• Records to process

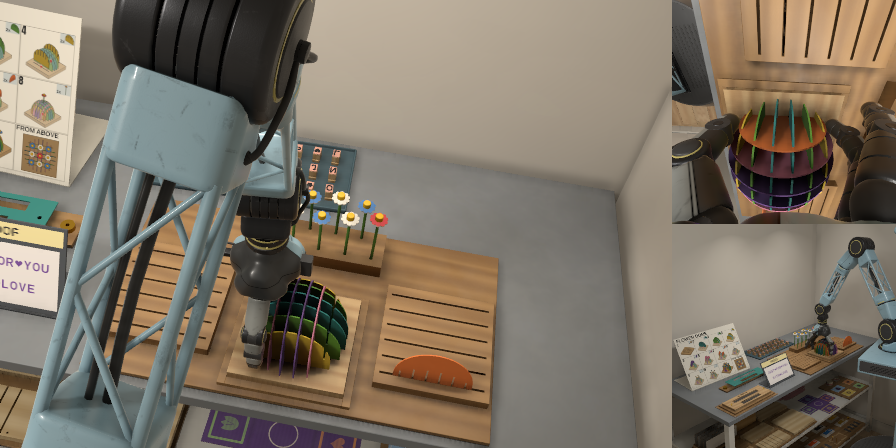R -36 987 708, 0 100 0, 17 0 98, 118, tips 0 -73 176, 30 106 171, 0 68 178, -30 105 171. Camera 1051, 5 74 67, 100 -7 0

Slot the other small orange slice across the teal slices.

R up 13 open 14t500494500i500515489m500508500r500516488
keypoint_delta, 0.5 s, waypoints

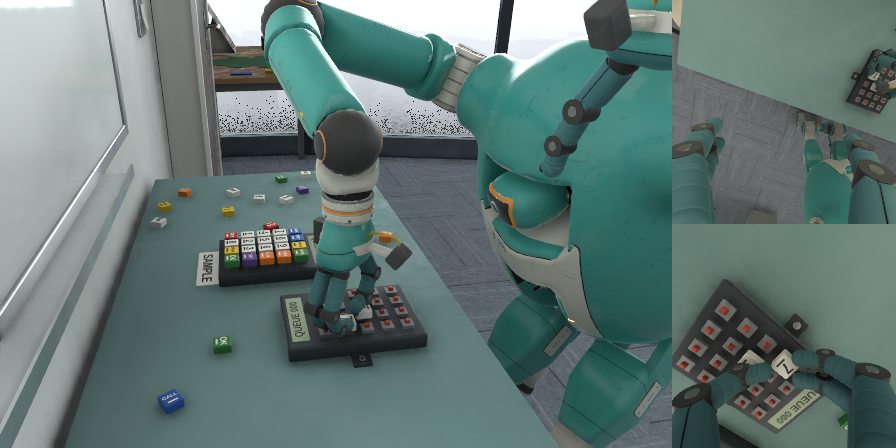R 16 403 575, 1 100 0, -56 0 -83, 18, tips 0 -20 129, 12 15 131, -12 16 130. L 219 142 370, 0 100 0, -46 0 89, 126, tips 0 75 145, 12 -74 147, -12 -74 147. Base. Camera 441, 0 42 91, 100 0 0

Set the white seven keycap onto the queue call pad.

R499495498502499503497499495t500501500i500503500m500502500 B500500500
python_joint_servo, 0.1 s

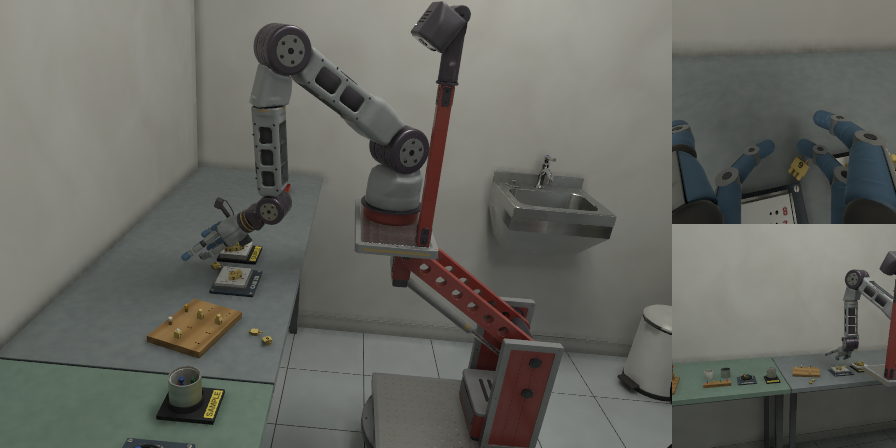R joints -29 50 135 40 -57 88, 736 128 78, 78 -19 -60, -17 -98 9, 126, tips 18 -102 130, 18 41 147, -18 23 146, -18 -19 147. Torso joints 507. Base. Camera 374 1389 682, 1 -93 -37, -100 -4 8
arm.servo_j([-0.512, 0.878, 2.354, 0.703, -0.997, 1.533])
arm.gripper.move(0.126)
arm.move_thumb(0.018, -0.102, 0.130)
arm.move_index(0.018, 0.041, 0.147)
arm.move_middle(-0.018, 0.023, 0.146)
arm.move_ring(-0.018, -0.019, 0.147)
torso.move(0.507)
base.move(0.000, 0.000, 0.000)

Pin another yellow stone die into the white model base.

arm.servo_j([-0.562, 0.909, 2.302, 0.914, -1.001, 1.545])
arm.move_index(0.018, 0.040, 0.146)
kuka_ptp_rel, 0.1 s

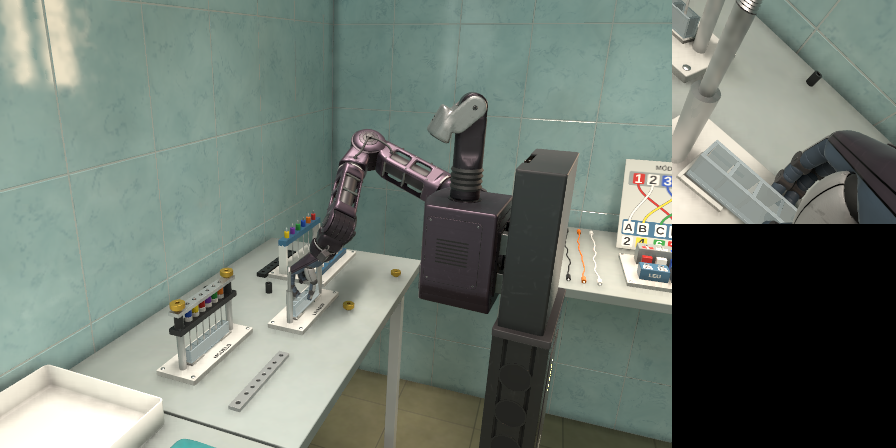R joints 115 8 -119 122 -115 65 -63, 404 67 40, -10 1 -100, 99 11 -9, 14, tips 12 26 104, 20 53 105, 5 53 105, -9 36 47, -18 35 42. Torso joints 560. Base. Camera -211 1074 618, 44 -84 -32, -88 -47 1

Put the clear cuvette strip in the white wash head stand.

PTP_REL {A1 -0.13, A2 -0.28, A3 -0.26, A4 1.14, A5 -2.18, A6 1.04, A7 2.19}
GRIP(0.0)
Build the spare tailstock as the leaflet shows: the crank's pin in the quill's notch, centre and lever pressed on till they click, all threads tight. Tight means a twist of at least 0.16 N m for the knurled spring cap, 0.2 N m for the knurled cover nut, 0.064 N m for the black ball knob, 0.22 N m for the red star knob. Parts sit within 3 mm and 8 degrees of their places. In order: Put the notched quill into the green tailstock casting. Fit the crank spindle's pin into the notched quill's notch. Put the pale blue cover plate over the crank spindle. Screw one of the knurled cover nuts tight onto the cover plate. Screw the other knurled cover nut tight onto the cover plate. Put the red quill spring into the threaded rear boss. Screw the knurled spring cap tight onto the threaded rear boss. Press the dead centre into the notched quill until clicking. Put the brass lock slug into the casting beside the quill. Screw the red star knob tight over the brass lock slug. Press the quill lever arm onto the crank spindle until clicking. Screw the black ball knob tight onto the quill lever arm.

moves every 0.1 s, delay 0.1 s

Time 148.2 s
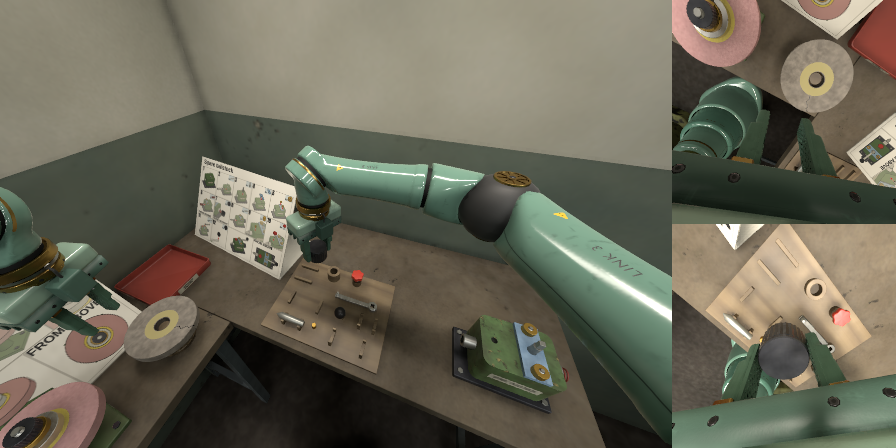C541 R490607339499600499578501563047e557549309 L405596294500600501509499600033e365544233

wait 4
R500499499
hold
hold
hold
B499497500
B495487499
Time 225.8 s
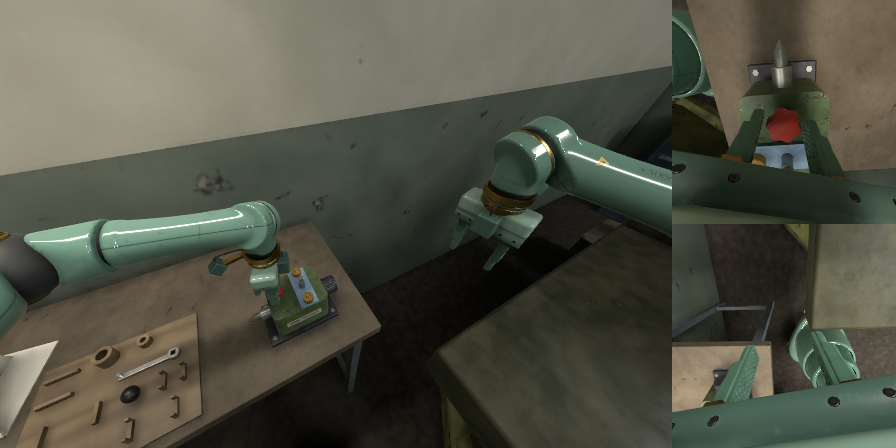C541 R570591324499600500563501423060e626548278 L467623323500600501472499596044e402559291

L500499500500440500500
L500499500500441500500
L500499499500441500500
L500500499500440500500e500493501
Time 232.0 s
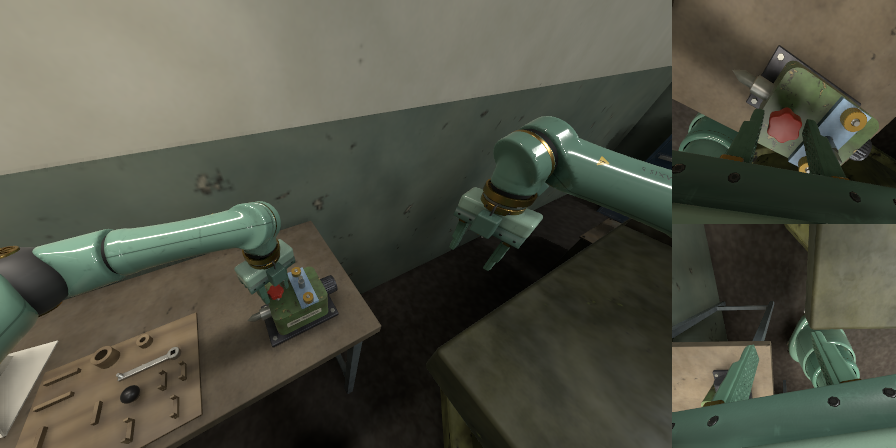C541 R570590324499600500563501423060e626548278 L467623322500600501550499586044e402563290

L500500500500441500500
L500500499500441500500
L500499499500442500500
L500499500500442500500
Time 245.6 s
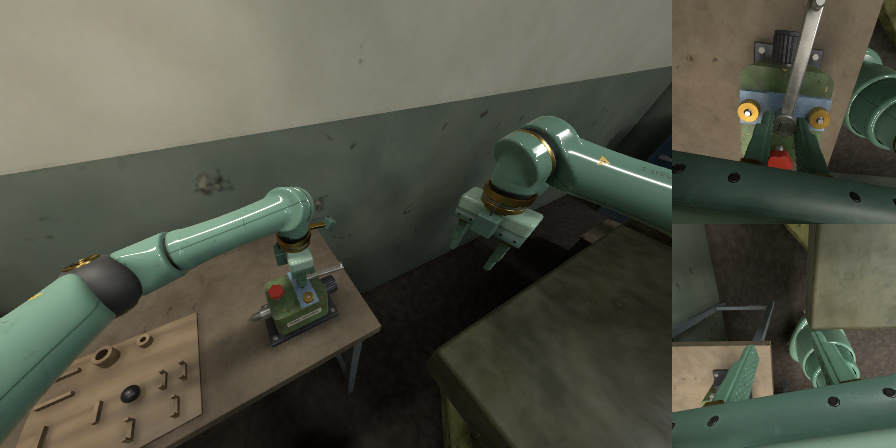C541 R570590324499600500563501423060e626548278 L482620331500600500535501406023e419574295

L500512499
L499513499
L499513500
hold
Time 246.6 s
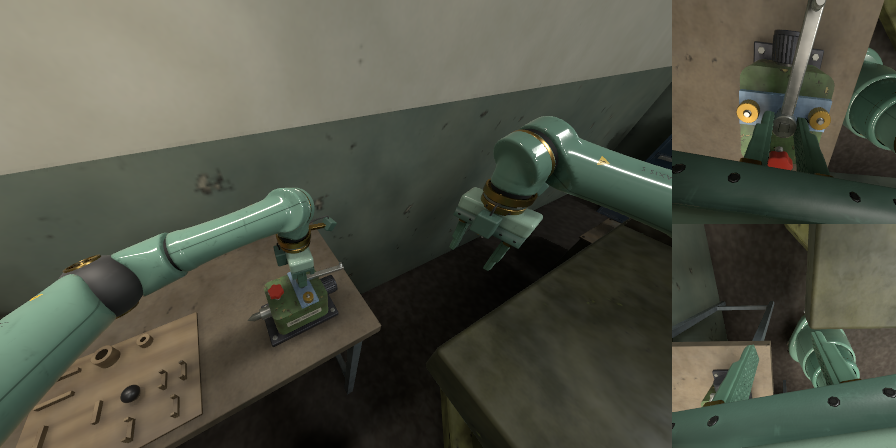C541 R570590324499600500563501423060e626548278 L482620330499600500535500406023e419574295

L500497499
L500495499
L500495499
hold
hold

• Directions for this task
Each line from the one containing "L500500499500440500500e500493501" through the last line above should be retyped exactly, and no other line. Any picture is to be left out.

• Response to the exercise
L500500499500440500500e500493501
Time 232.0 s
C541 R570590324499600500563501423060e626548278 L467623322500600501550499586044e402563290

L500500500500441500500
L500500499500441500500
L500499499500442500500
L500499500500442500500
Time 245.6 s
C541 R570590324499600500563501423060e626548278 L482620331500600500535501406023e419574295

L500512499
L499513499
L499513500
hold
Time 246.6 s
C541 R570590324499600500563501423060e626548278 L482620330499600500535500406023e419574295

L500497499
L500495499
L500495499
hold
hold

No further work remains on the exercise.